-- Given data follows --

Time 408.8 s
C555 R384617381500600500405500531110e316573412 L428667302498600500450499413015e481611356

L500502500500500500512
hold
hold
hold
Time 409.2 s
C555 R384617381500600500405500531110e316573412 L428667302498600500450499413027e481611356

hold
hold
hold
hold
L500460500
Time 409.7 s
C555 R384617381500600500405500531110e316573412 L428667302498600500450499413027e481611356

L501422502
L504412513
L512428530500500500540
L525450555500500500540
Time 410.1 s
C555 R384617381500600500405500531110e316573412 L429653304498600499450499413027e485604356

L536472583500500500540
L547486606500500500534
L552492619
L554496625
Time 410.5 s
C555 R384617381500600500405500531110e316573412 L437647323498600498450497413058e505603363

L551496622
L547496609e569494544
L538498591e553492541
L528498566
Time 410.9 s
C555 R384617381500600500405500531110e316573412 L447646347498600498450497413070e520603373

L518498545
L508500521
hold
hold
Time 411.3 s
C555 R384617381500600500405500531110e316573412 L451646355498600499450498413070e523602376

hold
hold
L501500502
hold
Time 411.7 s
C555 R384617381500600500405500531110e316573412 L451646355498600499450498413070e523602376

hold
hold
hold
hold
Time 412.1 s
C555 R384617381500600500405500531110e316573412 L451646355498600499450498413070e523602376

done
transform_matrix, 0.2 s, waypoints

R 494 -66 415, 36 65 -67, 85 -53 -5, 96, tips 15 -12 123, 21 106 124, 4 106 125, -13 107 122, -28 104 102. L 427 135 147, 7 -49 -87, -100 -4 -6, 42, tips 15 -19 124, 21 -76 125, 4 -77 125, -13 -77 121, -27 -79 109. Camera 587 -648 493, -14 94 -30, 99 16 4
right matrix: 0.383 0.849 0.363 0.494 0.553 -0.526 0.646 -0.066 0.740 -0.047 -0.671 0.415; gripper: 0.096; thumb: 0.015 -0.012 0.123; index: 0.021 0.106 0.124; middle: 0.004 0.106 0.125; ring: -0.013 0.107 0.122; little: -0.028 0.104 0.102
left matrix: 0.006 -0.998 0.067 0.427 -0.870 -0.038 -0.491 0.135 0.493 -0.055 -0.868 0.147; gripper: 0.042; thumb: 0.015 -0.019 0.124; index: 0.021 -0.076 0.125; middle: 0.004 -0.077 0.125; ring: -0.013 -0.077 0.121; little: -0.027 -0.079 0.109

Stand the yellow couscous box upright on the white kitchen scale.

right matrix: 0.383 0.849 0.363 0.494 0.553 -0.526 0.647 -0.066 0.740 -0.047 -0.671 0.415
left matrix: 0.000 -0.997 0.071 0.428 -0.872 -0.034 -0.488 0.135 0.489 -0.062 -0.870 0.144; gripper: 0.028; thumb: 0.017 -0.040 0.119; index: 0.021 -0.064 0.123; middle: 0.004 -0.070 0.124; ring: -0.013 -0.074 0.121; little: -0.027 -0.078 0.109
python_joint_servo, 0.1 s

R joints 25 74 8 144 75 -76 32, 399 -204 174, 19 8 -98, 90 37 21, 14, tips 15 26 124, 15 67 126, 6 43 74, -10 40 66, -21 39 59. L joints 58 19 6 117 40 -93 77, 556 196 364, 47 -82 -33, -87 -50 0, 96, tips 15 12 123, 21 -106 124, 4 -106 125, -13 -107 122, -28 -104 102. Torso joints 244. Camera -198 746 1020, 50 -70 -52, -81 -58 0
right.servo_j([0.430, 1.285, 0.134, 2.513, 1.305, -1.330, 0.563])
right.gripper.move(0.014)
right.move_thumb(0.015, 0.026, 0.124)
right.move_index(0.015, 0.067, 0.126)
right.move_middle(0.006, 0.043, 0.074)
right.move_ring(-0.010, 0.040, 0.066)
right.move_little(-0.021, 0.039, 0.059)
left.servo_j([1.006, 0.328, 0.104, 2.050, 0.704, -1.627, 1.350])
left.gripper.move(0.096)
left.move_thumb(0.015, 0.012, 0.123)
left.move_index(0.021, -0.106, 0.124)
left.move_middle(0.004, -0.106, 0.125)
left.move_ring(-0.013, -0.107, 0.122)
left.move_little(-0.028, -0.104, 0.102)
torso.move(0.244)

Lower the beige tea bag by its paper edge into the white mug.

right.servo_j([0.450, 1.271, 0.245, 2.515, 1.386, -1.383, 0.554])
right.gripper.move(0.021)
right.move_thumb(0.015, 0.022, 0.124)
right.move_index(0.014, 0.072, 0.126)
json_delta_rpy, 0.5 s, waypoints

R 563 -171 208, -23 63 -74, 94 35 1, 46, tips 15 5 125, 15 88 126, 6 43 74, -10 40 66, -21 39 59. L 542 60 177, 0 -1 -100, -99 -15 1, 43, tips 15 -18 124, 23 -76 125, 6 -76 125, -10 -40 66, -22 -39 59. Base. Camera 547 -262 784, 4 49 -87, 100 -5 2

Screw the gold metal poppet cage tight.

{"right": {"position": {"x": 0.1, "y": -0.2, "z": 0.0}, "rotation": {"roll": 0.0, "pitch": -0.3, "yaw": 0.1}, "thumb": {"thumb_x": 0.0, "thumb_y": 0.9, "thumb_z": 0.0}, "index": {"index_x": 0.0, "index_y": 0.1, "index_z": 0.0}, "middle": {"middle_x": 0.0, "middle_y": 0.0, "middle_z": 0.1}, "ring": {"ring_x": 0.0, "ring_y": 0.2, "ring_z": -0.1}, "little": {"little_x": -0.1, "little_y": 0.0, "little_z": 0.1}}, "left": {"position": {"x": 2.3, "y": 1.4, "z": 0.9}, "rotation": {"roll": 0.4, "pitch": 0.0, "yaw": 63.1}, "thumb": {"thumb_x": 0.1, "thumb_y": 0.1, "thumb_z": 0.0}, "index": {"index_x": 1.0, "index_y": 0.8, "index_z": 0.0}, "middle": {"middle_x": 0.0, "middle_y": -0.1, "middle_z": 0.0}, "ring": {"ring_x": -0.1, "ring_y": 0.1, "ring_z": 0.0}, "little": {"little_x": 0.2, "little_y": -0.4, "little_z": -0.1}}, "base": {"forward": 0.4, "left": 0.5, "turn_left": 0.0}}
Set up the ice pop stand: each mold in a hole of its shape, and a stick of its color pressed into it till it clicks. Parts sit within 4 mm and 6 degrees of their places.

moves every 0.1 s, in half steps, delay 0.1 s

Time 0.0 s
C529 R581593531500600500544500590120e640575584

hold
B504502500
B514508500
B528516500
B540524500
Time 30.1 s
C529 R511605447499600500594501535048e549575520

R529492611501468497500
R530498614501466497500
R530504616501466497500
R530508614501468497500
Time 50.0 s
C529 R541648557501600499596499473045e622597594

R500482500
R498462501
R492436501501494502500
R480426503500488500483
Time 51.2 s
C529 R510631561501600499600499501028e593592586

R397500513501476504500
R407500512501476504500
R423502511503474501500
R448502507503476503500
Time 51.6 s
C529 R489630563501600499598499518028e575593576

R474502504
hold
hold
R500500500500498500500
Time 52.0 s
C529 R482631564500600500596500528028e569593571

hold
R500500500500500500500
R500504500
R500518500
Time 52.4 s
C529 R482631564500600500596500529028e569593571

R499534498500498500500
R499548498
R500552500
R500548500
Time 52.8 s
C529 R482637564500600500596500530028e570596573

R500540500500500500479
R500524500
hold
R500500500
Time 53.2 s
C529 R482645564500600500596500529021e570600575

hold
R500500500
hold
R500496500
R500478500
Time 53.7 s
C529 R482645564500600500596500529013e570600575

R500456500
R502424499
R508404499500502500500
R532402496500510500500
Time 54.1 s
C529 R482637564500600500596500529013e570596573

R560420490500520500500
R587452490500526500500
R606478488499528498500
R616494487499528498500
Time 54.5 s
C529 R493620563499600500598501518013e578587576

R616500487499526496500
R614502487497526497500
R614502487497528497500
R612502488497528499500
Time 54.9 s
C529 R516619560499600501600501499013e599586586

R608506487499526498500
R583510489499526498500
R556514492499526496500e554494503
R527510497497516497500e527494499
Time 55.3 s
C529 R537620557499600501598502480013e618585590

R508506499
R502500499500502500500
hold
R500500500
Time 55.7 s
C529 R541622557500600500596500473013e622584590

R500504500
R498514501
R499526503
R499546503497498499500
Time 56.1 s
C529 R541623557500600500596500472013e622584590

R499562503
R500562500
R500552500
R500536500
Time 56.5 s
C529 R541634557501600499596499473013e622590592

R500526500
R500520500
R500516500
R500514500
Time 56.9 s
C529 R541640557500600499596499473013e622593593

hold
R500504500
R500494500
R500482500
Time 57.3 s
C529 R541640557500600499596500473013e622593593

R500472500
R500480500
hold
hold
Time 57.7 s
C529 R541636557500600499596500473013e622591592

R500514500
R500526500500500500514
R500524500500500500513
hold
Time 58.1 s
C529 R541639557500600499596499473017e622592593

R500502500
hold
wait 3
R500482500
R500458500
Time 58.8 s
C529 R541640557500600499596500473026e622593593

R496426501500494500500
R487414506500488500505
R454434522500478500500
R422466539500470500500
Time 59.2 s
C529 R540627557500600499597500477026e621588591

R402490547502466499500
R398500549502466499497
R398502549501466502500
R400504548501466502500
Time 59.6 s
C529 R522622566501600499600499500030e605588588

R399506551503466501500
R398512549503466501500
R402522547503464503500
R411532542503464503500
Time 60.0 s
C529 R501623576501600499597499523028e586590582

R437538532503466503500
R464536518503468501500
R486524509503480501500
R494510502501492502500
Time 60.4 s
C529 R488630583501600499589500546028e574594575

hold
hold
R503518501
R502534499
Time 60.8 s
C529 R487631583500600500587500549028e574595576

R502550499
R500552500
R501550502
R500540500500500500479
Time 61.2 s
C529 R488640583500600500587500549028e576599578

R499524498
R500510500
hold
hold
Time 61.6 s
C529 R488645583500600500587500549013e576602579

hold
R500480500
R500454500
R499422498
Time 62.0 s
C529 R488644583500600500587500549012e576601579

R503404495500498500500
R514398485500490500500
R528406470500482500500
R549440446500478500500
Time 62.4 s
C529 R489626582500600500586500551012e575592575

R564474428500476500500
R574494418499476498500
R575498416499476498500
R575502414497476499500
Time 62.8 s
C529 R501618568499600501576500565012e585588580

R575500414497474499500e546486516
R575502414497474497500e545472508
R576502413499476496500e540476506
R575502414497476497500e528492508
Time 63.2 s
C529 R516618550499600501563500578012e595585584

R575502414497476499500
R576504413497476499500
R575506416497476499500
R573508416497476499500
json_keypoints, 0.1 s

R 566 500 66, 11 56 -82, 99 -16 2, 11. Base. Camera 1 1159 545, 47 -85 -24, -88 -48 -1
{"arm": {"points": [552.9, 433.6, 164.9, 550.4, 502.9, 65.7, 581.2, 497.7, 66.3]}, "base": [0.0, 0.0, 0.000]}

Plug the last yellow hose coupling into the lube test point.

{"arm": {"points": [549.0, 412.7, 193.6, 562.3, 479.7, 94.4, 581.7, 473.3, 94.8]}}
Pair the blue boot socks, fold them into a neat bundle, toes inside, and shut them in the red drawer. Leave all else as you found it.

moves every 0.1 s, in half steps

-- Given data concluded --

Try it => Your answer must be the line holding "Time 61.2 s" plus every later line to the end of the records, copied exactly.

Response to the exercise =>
Time 61.2 s
C529 R488640583500600500587500549028e576599578

R499524498
R500510500
hold
hold
Time 61.6 s
C529 R488645583500600500587500549013e576602579

hold
R500480500
R500454500
R499422498
Time 62.0 s
C529 R488644583500600500587500549012e576601579

R503404495500498500500
R514398485500490500500
R528406470500482500500
R549440446500478500500
Time 62.4 s
C529 R489626582500600500586500551012e575592575

R564474428500476500500
R574494418499476498500
R575498416499476498500
R575502414497476499500
Time 62.8 s
C529 R501618568499600501576500565012e585588580

R575500414497474499500e546486516
R575502414497474497500e545472508
R576502413499476496500e540476506
R575502414497476497500e528492508
Time 63.2 s
C529 R516618550499600501563500578012e595585584

R575502414497476499500
R576504413497476499500
R575506416497476499500
R573508416497476499500
json_keypoints, 0.1 s

R 566 500 66, 11 56 -82, 99 -16 2, 11. Base. Camera 1 1159 545, 47 -85 -24, -88 -48 -1
{"arm": {"points": [552.9, 433.6, 164.9, 550.4, 502.9, 65.7, 581.2, 497.7, 66.3]}, "base": [0.0, 0.0, 0.000]}

Plug the last yellow hose coupling into the lube test point.

{"arm": {"points": [549.0, 412.7, 193.6, 562.3, 479.7, 94.4, 581.7, 473.3, 94.8]}}
Pair the blue boot socks, fold them into a neat bundle, toes inside, and shut them in the red drawer. Leave all else as you found it.

moves every 0.1 s, in half steps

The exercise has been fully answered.